October 14, 2020
Facebook AI and the Carnegie Mellon University (CMU) Department of Chemical Engineering are announcing the Open Catalyst Project, a collaboration intended to use AI to accelerate quantum mechanical simulations by 1,000x in order to discover new electrocatalysts needed for more efficient and scalable ways to store and use renewable energy.
Wind and solar energy are vital parts of the modern energy grid, especially if we hope to combat climate change. Unfortunately, the sun doesn’t always shine and the wind doesn’t always blow. Both provide intermittent power, with California, for instance, seeing peak solar generation in the afternoon rather than in the evening, when demand spikes. Increasing our reliance on renewable energy requires storing power for days, weeks, or even months so that it’s available when needed. While most people instinctively think of batteries for energy storage, the cost of outfitting the power grid with enough lithium-ion batteries for days or weeks of reserve power during a cloudy, low-wind stretch is prohibitively expensive, especially on a global scale.
One of the few scalable solutions entails converting excess solar and wind energy into other fuels, such as hydrogen or ethanol. Unfortunately, current methods for doing so are inefficient or rely on rare and expensive electrocatalysts like platinum, limiting their practicality. Our goal with the Open Catalyst Project is to discover low-cost catalysts to drive these chemical reactions.
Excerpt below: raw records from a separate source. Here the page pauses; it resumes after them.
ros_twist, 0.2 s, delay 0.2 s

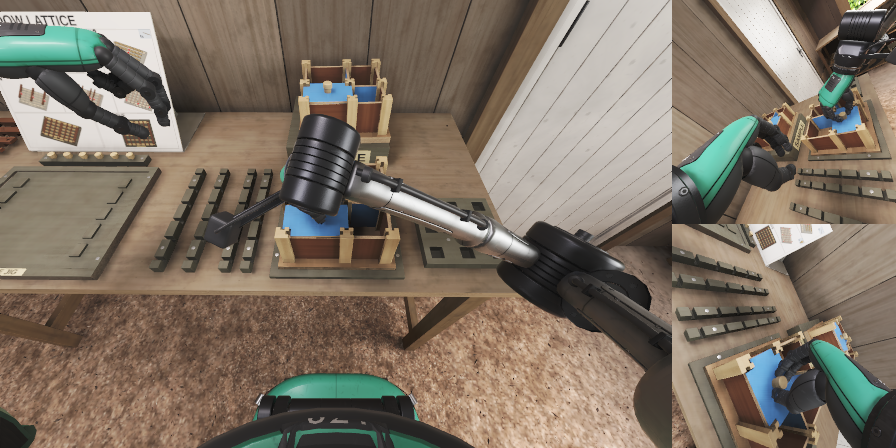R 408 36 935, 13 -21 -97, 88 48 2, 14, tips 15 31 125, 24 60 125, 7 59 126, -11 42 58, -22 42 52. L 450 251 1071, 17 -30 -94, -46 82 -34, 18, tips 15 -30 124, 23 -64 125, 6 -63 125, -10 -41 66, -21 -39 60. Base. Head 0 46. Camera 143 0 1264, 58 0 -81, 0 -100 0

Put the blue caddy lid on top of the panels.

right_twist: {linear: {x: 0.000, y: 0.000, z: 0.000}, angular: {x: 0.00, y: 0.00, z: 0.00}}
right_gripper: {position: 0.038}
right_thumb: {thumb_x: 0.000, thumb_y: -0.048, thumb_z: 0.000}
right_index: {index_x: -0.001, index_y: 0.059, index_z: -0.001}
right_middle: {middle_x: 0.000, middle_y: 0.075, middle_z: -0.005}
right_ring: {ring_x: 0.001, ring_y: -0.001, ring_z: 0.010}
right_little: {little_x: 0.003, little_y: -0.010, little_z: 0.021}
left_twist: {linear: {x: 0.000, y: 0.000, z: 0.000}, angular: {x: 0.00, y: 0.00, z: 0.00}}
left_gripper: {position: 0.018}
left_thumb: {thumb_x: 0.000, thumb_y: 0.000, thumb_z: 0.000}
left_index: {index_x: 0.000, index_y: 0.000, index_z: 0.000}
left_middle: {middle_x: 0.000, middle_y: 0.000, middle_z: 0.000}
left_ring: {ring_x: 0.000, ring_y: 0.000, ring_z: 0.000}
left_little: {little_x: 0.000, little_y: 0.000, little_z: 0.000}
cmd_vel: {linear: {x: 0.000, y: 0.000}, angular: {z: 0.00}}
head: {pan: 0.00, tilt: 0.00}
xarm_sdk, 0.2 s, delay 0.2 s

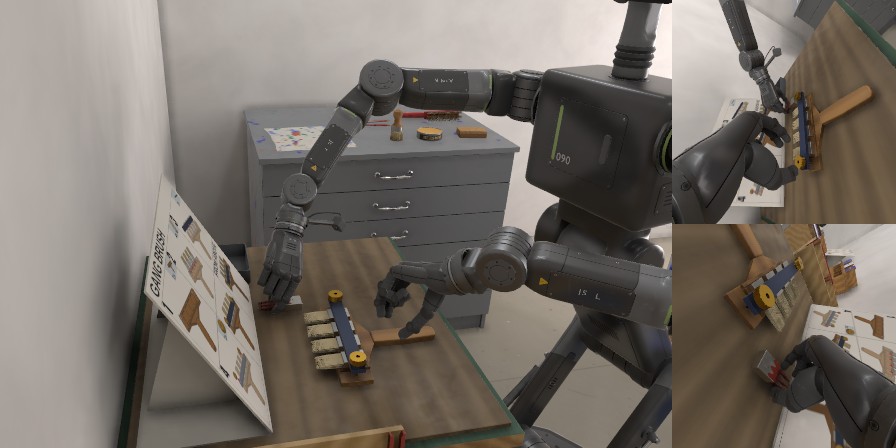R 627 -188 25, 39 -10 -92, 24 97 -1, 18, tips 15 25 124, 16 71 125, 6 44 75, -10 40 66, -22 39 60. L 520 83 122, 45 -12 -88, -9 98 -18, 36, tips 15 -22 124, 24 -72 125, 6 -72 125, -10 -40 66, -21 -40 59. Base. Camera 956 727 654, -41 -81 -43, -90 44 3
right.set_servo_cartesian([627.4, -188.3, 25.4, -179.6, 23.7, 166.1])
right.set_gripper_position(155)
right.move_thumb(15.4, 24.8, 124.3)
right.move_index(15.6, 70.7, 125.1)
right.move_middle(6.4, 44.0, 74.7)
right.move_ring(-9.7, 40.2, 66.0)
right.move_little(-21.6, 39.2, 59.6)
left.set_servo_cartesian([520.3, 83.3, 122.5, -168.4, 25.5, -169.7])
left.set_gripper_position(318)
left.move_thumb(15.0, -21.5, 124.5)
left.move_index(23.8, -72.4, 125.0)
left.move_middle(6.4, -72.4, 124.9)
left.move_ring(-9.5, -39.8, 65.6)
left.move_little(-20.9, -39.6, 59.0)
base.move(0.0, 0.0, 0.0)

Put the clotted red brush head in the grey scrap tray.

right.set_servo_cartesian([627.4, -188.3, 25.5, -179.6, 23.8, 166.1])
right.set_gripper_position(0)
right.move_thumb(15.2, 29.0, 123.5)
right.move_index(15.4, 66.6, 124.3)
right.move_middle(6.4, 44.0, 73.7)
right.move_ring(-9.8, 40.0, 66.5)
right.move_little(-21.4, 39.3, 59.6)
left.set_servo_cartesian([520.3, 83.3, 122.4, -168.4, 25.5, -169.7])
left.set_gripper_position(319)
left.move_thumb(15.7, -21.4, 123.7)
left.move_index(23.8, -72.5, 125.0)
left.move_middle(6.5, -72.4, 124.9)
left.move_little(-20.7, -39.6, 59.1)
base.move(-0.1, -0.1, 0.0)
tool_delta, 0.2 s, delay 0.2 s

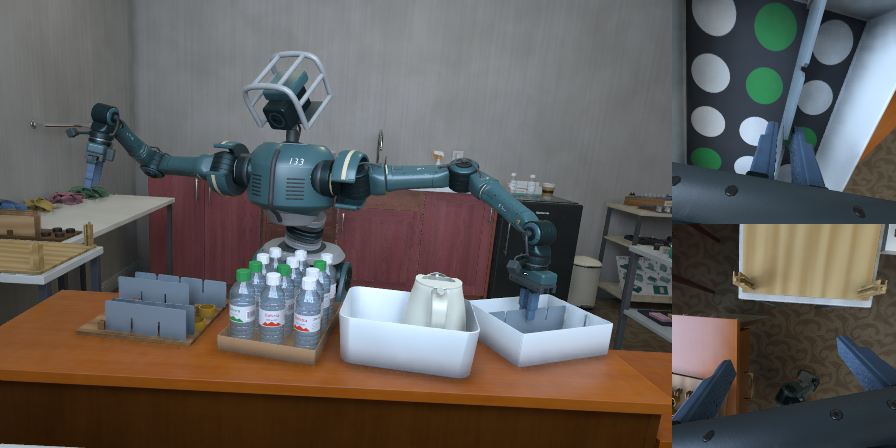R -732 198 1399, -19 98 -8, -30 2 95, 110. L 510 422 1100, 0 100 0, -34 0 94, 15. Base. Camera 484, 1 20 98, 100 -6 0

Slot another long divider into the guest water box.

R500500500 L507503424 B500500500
To achieve this, we are developing AI that will accurately predict atomic interactions dramatically faster than the compute-heavy simulations scientists rely on today. Calculations that take modern laboratories days could, with the help of AI, take seconds. This has ramifications outside catalysis, and will enable scientists to rapidly explore and iterate on other challenges that involve quantum mechanics.
Today, we are releasing the Open Catalyst 2020 (OC20) data set — the largest of its kind — to empower the broader scientific community to participate in this ongoing research and thus accelerate progress on this critical undertaking. We are also providing our baseline models on GitHub, and setting up leaderboards for the community to benchmark approaches against the state of the art and compare progress.
Discovering catalysts is an arduous process. Assuming catalysts are created from up to three of the 40 known metals, there are nearly 10,000 combinations of elements — but each combination must then be tested by adjusting the ratios or configurations of elements, at which point the possibilities expand into the billions.
Experimentalists might expect to try three or four possible catalyst compositions per year by hand using standard synthesis methods. Quantum mechanical simulation tools, such as density functional theory (DFT), provide insight into catalyst roadblocks and can be used to focus experimental efforts on the most promising candidates. A modern computational laboratory might now expect to run 40,000 simulations per year — but this is still not nearly enough given the scope of the problem.
Our goal is to enable researchers to screen billions of possible catalysts per year. Unfortunately, current tools render this near impossible. DFT uses quantum mechanics to simulate the movement of atoms in a given scenario, estimating the energy of a system and attempting to find the configuration with the lowest energy, or the “relaxed” state. This process is computationally complex and intensive, taking hours or even days per relaxation on high-end servers. DFT also scales poorly when you increase the number of atoms, with both longer computation times and an increased failure rate.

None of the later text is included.